The compiler uses a monad transformer stack to handle IO operations and error management:

newtype CompilerT m a = CompilerT 
  { unCompilerT :: ExceptT CompilerError m a }

type Compiler = CompilerT IO

This provides:

  • Error handling through ExceptT
  • IO capabilities through the underlying monad
  • Clean separation of pure and effectful code
  • Structured error reporting and recovery

Command Line Interface

halcyon [OPTIONS] FILE

Options:
  --lex                 Run lexical analysis only
  --parse               Run parsing only
  --codegen             Run through code generation
  --tacky               Run through TACKY generation
  -S                    Stop after assembly generation
  -h,--help             Show help text

Build and Run

# Build the project
cabal build

# Run the compiler
cabal run halcyon -- [OPTIONS] input.c

# Example: Compile a file
cabal run halcyon -- input.c

# Example: Run only the lexer
cabal run halcyon -- --lex input.c

Testing

Halcyon uses Hspec and Tasty for its test suite.

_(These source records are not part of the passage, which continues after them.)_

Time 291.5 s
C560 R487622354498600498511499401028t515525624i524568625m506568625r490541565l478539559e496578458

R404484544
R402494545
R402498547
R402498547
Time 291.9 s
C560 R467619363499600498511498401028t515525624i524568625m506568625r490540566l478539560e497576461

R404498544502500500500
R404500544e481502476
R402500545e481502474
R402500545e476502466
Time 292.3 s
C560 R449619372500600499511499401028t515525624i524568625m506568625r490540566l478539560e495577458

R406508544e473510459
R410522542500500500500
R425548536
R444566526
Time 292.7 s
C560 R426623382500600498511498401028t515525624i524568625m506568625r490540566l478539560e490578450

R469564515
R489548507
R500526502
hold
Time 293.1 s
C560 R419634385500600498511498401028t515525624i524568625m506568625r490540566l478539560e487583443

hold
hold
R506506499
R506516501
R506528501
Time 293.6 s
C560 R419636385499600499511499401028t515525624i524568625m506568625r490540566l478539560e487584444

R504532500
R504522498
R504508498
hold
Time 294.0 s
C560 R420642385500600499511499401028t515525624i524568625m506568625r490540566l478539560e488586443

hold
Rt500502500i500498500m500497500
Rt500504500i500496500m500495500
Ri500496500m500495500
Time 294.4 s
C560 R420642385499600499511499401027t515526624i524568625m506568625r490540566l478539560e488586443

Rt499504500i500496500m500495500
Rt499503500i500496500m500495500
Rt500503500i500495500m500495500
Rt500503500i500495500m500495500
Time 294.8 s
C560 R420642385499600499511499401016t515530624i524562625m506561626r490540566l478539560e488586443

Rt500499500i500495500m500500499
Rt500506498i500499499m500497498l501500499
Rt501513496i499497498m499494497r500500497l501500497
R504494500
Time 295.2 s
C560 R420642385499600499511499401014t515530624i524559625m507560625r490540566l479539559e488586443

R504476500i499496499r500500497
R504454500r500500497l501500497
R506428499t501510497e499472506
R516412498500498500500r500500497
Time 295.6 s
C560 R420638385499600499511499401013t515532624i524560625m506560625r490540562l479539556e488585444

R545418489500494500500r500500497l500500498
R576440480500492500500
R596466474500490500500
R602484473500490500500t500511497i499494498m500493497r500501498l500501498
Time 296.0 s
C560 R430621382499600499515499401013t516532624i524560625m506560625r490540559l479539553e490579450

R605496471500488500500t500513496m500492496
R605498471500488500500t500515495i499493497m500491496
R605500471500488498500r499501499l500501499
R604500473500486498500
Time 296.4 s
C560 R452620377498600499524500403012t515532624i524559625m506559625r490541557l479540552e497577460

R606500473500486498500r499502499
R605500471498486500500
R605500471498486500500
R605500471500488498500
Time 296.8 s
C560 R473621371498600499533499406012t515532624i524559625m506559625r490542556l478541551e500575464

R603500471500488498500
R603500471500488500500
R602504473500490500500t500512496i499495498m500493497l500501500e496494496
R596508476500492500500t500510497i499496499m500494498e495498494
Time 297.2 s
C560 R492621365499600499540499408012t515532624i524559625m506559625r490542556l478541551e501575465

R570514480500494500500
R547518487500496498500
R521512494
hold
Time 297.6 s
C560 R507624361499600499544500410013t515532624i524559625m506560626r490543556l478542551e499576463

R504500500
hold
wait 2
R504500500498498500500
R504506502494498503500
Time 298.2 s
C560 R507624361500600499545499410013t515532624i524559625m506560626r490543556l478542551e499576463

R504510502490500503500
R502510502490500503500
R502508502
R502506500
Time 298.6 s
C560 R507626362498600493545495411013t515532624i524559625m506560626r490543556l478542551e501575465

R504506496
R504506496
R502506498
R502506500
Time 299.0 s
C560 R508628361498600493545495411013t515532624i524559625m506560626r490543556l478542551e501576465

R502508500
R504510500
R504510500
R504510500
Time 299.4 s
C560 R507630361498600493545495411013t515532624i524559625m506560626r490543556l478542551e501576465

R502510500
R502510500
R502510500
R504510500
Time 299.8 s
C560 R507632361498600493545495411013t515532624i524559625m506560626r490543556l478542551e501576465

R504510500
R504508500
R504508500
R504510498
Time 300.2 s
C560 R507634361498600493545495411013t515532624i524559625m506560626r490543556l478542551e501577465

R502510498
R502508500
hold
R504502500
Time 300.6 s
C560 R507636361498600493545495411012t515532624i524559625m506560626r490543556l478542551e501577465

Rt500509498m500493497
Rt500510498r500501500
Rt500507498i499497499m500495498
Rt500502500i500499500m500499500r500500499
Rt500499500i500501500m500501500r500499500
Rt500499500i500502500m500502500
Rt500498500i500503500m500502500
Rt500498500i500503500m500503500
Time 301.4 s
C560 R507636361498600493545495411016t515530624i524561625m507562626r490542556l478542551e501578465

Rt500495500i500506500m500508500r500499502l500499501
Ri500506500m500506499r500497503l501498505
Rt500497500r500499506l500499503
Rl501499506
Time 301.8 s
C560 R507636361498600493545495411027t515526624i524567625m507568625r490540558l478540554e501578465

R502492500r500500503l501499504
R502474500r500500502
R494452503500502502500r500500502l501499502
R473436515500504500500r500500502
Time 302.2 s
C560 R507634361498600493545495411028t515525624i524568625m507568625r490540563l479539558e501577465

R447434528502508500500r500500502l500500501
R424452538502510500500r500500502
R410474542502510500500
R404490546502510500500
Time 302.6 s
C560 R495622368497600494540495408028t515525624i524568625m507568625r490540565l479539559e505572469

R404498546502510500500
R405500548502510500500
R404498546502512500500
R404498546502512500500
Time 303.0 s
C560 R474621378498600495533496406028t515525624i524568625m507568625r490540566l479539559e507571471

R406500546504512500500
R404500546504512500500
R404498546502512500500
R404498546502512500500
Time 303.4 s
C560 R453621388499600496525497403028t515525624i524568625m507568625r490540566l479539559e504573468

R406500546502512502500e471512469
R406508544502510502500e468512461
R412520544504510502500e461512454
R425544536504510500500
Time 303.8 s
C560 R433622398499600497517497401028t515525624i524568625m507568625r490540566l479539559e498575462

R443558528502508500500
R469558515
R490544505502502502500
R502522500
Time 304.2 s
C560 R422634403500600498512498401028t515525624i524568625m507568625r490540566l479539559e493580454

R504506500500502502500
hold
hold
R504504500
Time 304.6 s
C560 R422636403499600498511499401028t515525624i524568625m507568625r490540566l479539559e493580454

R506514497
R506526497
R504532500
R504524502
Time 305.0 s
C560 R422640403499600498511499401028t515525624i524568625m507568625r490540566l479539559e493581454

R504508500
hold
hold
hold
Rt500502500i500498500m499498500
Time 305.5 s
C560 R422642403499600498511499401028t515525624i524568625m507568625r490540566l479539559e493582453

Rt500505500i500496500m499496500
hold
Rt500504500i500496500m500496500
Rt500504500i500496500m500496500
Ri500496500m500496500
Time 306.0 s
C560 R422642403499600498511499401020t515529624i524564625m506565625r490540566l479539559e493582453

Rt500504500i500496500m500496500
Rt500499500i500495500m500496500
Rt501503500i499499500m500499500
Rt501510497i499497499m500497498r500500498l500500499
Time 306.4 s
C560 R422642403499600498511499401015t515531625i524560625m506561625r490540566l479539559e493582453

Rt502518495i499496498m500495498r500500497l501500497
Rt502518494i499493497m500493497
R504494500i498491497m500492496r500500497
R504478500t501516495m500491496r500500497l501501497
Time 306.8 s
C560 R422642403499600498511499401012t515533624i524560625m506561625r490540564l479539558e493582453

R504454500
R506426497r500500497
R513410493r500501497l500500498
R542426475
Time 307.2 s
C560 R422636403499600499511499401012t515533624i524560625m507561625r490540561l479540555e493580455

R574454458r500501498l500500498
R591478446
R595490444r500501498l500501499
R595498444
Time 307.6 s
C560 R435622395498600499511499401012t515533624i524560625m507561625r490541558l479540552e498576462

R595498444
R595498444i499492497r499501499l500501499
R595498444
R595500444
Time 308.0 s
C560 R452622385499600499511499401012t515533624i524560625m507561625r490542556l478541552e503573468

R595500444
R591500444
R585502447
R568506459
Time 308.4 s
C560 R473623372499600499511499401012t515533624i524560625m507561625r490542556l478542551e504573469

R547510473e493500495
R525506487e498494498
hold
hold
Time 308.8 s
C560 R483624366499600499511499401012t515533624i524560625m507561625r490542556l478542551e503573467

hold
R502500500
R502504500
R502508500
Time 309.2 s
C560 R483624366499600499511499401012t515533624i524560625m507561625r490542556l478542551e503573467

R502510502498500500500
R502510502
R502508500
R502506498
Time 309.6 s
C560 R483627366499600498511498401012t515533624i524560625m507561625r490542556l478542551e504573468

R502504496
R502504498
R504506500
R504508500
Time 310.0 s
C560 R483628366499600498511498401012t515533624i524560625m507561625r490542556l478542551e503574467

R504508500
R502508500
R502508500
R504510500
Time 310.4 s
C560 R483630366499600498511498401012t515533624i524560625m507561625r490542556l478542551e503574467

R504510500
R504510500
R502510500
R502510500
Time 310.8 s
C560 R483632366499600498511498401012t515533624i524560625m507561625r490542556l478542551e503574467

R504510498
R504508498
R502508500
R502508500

The tests cover all stages of compilation:

# Run all tests
cabal test

# Run tests with output
cabal test --test-show-details=direct

# Run a specific test module
cabal test --test-pattern "Lexer"

The test suite includes:

  • Unit tests for each compiler stage
  • Integration tests for the full pipeline
  • Helper utilities for building test cases

Tests are organized by compiler stage in test/Test/:

  • Lexer.hs: Token generation
  • Parser.hs: AST construction
  • Tacky.hs: TACKY IR generation
  • Assembly.hs: Assembly generation
  • Pipeline.hs: Full compilation pipeline
  • Common.hs: Shared test utilities

External Dependencies

Halcyon relies on the following system tools:

  • GCC: For preprocessing C source files (gcc -E)
  • Assembler: For converting assembly to object files
  • Linker: For producing final executables

Make sure these tools are installed and available in your system path.

Error Handling

The compiler provides detailed error reporting for:

  • Lexical errors (invalid characters, malformed numbers)
  • Syntax errors (invalid program structure)
  • Semantic errors (coming soon)
  • System errors (file I/O, external tool failures)

Future Plans

The Basics

  • A minimal compiler
  • Unary operators
  • Binary operators
  • Logical and relational operators
  • Local variables
  • if statements and conditional expressions
  • Compound statements
  • Loops
  • Functions
  • File scope variable declarations and storage-class specifiers

Types Beyond Int

  • Long integers
  • Unsigned integers
  • Floating-point numbers
  • Pointers
  • Arrays and pointer arithmetic
  • Characters and strings
  • Supporting dynamic memory
  • Structures

Optimizations

  • Optimizing TACKY programs
  • Register Allocations

Contributing

This is a personal learning project following the book "Writing a C Compiler" by Nora Sandler. While it's not currently open for contributions, feel free to use it as a reference for your own compiler projects.